A ball is thrown up vertically with a certain velocity so that, it reaches a maximum height h. Find the ratio of the times in which it is at height  h3 while going up and coming down respectively.

To solve this problem, we need to understand the physics of a ball thrown vertically. When a ball is thrown upwards, it slows down due to gravity until it reaches its maximum height, at which point its velocity is zero.
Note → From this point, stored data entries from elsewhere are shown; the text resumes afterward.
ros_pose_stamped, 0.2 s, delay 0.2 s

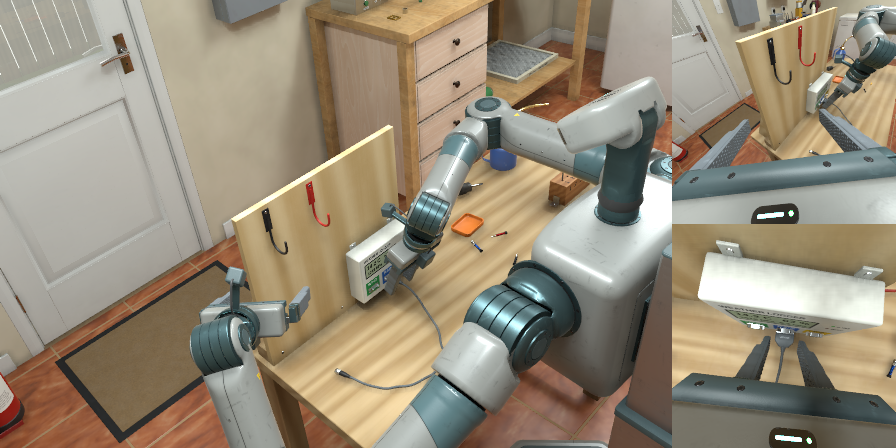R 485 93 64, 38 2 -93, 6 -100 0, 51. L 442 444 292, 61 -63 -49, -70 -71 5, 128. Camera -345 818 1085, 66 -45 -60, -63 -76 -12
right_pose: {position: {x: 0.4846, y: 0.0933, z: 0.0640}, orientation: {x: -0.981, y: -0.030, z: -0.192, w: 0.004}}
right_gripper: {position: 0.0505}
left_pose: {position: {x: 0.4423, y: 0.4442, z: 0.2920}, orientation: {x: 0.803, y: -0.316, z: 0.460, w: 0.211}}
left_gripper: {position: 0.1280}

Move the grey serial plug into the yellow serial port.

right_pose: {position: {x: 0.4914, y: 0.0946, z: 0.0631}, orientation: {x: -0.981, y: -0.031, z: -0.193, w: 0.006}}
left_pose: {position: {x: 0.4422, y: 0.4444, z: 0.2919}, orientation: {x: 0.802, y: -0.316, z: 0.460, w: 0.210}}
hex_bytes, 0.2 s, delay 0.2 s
Then it starts to fall back down, speeding up due to gravity.

Let's denote:

• u as the initial velocity of the ball
• h as the maximum height reached by the ball
• t1 as the time taken to reach height h/3 while going up
• t2 as the time taken to reach height h/3 while coming down

From the equations of motion, we know that:

1. h = ut - 0.5gt^2 (where g is the acceleration due to gravity)

2. h/3 = ut1 - 0.5gt1^2 (while going up)

3. h - h/3 = 0.5gt2^2 (while coming down, as the initial velocity at the maximum height is 0)

From equation 1) we can express the initial velocity as u = (h + 0.5gt^2) / t

Substituting u from equation 1) into equation 2) gives us:

h/3 = [(h + 0.5gt^2) / t] * t1 - 0.5gt1^2

Solving this equation for t1 gives us the time taken to reach height h/3 while going up.

Similarly, solving equation 3) for t2 gives us the time taken to reach height h/3 while coming down.

Finally, the ratio of t1 to t2 gives us the ratio of the times in which the ball is at height h/3 while going up and coming down respectively.